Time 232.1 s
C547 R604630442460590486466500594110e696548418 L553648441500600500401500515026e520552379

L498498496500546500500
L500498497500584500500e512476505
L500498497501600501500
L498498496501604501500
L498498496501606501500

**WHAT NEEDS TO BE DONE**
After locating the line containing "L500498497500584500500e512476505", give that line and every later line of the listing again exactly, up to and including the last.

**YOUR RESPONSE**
L500498497500584500500e512476505
L500498497501600501500
L498498496501604501500
L498498496501606501500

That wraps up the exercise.